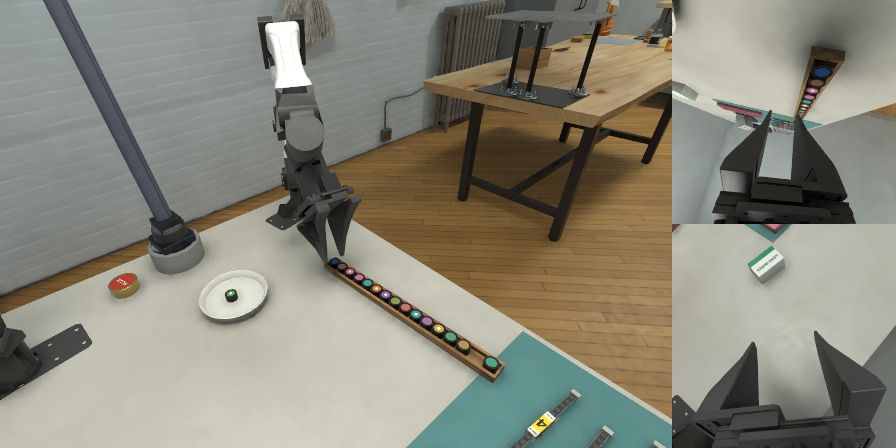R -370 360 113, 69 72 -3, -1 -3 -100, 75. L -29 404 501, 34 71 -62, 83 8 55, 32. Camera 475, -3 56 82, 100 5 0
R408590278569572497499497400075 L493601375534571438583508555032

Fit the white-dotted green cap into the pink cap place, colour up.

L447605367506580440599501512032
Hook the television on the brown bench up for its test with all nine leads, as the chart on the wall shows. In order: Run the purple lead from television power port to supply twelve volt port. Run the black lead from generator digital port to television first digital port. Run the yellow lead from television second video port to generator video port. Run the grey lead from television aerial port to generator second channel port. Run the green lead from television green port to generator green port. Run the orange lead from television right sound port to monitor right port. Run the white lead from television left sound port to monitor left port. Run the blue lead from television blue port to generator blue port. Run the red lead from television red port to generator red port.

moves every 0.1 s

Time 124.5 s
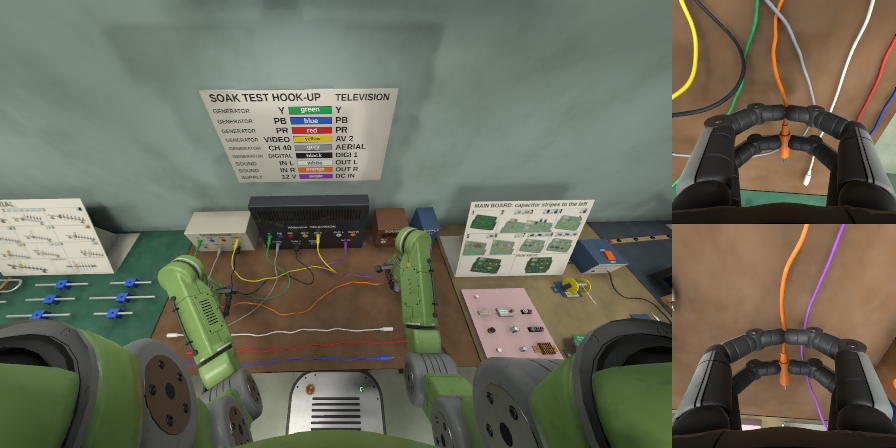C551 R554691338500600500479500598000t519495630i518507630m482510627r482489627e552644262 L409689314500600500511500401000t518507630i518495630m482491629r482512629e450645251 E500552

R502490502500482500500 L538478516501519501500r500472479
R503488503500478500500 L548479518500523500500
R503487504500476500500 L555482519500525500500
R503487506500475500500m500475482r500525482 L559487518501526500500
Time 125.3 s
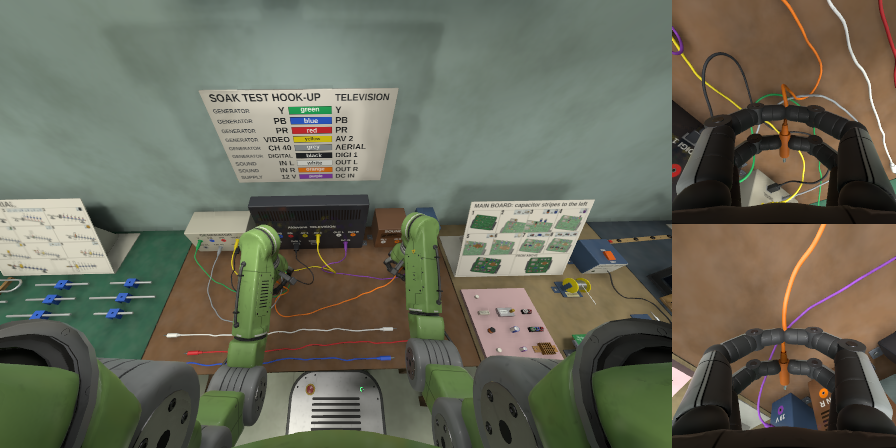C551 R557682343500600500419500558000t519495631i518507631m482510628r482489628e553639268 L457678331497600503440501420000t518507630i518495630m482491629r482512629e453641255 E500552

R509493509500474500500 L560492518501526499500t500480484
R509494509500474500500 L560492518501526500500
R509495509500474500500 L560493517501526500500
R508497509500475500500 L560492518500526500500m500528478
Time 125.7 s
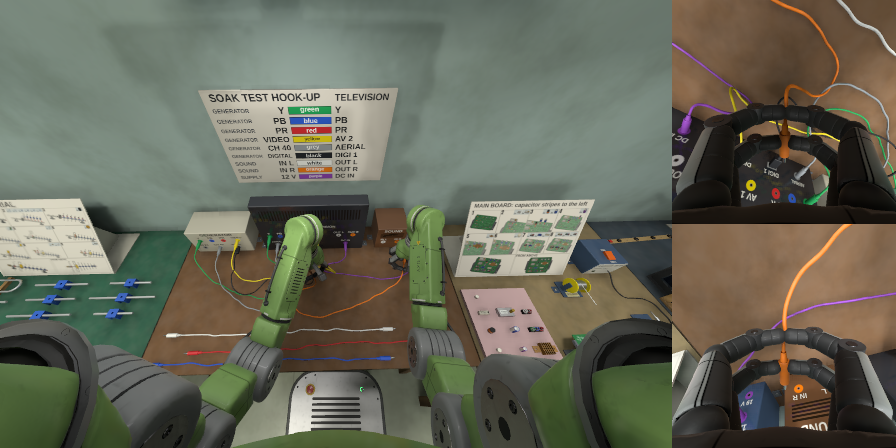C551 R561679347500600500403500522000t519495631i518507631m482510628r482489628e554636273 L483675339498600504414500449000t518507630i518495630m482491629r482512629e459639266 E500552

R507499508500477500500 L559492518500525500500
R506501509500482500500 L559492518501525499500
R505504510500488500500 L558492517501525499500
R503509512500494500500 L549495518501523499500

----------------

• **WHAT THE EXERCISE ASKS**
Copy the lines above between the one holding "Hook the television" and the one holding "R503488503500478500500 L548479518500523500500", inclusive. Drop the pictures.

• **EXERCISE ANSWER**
Hook the television on the brown bench up for its test with all nine leads, as the chart on the wall shows. In order: Run the purple lead from television power port to supply twelve volt port. Run the black lead from generator digital port to television first digital port. Run the yellow lead from television second video port to generator video port. Run the grey lead from television aerial port to generator second channel port. Run the green lead from television green port to generator green port. Run the orange lead from television right sound port to monitor right port. Run the white lead from television left sound port to monitor left port. Run the blue lead from television blue port to generator blue port. Run the red lead from television red port to generator red port.

moves every 0.1 s

Time 124.5 s
C551 R554691338500600500479500598000t519495630i518507630m482510627r482489627e552644262 L409689314500600500511500401000t518507630i518495630m482491629r482512629e450645251 E500552

R502490502500482500500 L538478516501519501500r500472479
R503488503500478500500 L548479518500523500500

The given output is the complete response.